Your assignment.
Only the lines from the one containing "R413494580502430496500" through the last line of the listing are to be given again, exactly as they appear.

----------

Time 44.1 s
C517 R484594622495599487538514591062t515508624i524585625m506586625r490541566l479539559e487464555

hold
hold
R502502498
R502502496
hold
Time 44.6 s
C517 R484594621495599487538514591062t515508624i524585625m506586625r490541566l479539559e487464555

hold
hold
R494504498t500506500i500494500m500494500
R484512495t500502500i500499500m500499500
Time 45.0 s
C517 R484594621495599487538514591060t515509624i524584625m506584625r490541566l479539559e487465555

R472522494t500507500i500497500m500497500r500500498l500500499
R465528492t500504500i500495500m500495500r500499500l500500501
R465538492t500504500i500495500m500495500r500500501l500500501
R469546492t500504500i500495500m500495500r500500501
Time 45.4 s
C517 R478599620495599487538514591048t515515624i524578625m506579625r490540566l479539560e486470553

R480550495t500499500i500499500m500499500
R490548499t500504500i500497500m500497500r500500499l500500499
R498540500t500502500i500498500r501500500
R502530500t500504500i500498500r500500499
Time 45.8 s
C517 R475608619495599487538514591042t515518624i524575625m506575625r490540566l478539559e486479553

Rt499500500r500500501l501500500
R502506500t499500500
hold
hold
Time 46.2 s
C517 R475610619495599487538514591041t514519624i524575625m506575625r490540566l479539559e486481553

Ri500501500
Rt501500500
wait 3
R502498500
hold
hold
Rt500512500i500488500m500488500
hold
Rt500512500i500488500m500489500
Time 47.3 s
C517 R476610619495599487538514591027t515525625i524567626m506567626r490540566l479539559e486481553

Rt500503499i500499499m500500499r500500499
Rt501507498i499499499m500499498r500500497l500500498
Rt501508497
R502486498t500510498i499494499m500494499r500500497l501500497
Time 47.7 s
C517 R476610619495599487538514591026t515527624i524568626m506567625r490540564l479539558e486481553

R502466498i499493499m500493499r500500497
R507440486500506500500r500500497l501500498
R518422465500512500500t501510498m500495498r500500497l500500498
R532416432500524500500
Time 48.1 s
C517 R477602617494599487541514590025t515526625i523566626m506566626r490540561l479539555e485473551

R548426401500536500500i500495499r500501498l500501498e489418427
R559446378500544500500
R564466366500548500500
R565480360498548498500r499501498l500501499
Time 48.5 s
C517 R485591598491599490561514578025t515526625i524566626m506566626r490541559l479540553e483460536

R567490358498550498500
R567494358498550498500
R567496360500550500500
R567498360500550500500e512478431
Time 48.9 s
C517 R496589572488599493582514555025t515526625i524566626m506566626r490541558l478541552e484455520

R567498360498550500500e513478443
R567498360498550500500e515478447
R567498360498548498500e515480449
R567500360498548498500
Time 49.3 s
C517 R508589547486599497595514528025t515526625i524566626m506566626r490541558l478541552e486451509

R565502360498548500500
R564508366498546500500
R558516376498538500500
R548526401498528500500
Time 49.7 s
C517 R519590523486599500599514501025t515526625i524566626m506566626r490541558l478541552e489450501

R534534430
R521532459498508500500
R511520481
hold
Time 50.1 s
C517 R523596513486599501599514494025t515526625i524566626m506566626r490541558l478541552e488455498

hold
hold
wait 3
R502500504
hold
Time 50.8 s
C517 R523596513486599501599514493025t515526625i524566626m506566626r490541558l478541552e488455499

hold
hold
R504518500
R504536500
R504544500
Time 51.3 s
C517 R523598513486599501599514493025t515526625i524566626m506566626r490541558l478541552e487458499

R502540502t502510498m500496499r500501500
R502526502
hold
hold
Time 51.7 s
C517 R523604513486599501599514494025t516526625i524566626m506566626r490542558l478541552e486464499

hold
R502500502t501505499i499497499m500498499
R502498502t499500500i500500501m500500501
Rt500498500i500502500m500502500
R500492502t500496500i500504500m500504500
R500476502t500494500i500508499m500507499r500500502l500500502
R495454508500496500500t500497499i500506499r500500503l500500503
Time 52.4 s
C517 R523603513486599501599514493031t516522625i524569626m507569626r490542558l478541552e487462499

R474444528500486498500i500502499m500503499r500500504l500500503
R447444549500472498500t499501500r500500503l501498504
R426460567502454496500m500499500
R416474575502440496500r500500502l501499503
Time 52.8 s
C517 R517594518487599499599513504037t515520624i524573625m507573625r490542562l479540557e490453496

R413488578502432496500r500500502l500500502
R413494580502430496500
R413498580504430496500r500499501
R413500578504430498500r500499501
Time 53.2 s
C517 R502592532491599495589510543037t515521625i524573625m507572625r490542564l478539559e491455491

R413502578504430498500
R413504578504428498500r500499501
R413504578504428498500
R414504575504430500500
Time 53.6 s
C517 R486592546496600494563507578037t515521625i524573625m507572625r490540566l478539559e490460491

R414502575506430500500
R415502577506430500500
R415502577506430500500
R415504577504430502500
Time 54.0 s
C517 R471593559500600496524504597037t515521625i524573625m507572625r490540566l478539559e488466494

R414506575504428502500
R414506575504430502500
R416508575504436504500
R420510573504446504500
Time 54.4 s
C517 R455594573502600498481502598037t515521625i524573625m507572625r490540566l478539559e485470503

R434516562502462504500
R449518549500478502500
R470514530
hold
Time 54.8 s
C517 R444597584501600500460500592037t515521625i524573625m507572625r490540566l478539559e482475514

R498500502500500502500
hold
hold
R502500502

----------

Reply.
R413494580502430496500
R413498580504430496500r500499501
R413500578504430498500r500499501
Time 53.2 s
C517 R502592532491599495589510543037t515521625i524573625m507572625r490542564l478539559e491455491

R413502578504430498500
R413504578504428498500r500499501
R413504578504428498500
R414504575504430500500
Time 53.6 s
C517 R486592546496600494563507578037t515521625i524573625m507572625r490540566l478539559e490460491

R414502575506430500500
R415502577506430500500
R415502577506430500500
R415504577504430502500
Time 54.0 s
C517 R471593559500600496524504597037t515521625i524573625m507572625r490540566l478539559e488466494

R414506575504428502500
R414506575504430502500
R416508575504436504500
R420510573504446504500
Time 54.4 s
C517 R455594573502600498481502598037t515521625i524573625m507572625r490540566l478539559e485470503

R434516562502462504500
R449518549500478502500
R470514530
hold
Time 54.8 s
C517 R444597584501600500460500592037t515521625i524573625m507572625r490540566l478539559e482475514

R498500502500500502500
hold
hold
R502500502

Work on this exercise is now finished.